Dimension of Eigenspace? Given a matrix A
$ A = \begin{bmatrix} 5 & 4 & -1 \\
    4 & 5 & -1 \\
    -4 & -4 & 2 \\  \end{bmatrix} 
$
I have to find out if A is diagonalizable or not. Also I have to write down the eigen spaces and their dimension.
For eigenvalue, $ \lambda = 1 $ , I found the following equation:
$ x_1 + x_2 - \frac{x_3}{4} = 0 $
Here, I have two free variables. $ x_2 $ and $ x_3 $. I'm not sure but I think the the number of free variables corresponds to the dimension of eigenspace and setting once $ x_2 = 0 $ and then $ x_3 = 0 $ will compute the eigenspace.  
Any detailed explanation would be appreciated.
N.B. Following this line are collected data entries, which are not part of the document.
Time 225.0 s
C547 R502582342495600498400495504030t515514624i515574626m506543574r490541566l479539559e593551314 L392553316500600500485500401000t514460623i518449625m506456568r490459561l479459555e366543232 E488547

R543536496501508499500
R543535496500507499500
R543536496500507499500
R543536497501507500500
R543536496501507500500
 A: Set $x_3 = 0$ to get an eigenvector $v_1 = (1, -1, 0)^T$, then set $x_2 = 0$ to get another eigenvector $v_2 = (1, 0 , 4)^T$.  To find the third eigenvalue $t$, write the characteristic polynomial as $$\det(\lambda-AI)  = (\lambda-1)^2 (\lambda - t).$$  Substitute $\lambda = 0$ in the above equation to see that $-\det A = -t$, so
\begin{align}
t =& \det A = (5)(5)(2)+(4)(-1)(-4)+(-1)(4)(-4) \\
&- (-4)(5)(-1) - (-4)(-1)(5) - (2)(4)(4) \\
=& 50 + 16 + 16 - 20 - 20 - 32 = 10
\end{align}
$$(A-10I) \begin{bmatrix}x_1\\x_2\\x_3\end{bmatrix} = \begin{bmatrix} -5 & 4 & -1 \\
    4 & -5 & -1 \\
    -4 & -4 & -8 \\  \end{bmatrix}
\begin{bmatrix}x_1\\x_2\\x_3\end{bmatrix} = 0, \tag{*} \label1$$
$v_3 = (x_1,x_2,x_3) = (1,1,-1)$ solves \eqref{1}, so it's a eigenvector corresponding to eigenvalue $10$.
The eigenspace $E_1 = \mathrm{span}\{v_1,v_2\}$ corresponding to $\lambda = 1$ has dimension $2$; the eigenspace $E_{10} = \mathrm{span}\{v_3\}$ corresponding to $\lambda = 10$ has dimension $1$.
A: Ummm If you can think of only one specific eigenvector for eigenvalue $1,$ with actual numbers, that will be good enough to start with. Call it $(u,v,w).$ It has a dot product of zero with $(4,4,-1.)$  We would like a second one. So, take second eigenvector $(4,4,-1) \times (u,v,w)$ using traditional cross product.